• Posted by Califia Suntree on August 8th, 2011, 9:21 AM

    Some prime tidbits from the news in food: a goat conspiracy in Southern California, frozen pork bellies go the way of the dodo (bellies), Danny Meyer will soon open a restaurant in your living room, and Cargill is number 1 (and wishes they weren’t)!

    * On Thursday, L.A. sheriffs arrested the owner of Rawesome Foods, a raw-foods co-op in Venice, for selling unpasteurized goat milk products, and two employees of Healthy Family Farms for producing said illicit goat products (also for “conspiracy”). The operation actually took a year and involved undercover agents buying raw goat cheese and yogurt at farmers markets (your tax dollars hard at work!). Not incidentally, reports the L.A. Times, “the politically powerful dairy industry has pressed the government to act” on small-farm and independent raw dairy distribution.
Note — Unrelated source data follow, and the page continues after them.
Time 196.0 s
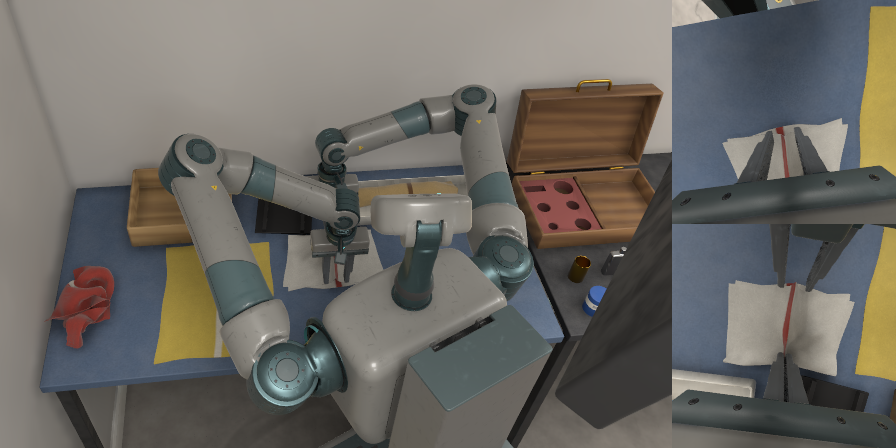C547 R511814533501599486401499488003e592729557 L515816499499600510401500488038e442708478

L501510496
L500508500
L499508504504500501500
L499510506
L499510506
Did someone say “conspiracy”? (L.A. Times)

    * After 50 years, the Chicago Mercantile has ceased trading in frozen pork bellies, due to “a prolonged lack of trading volume.” A report on NPR cited the drop in demand for frozen bellies (the industry now demands fresh), and America’s now-year-round (as opposed to seasonal) demand for bacon. There is also speculation that a change in livestock practices is partly to blame: hogs never go outside anymore, so farmers don’t have to coordinate with the seasons. Sad really.  (NPR, Financial Times)

    * Danny Meyer is taking over Manhattan. As of August 8, 2011 his holdings include the Shake Shacks, Union Square Cafe, Gramercy Tavern, Eleven Madison Park, Blue Smoke, Jazz Standard, The Modern, Maialino, and Untitled. But by August 9, who knows! He’s like Godzilla only made of frozen custard (and really, a good guy). (N.Y. Times)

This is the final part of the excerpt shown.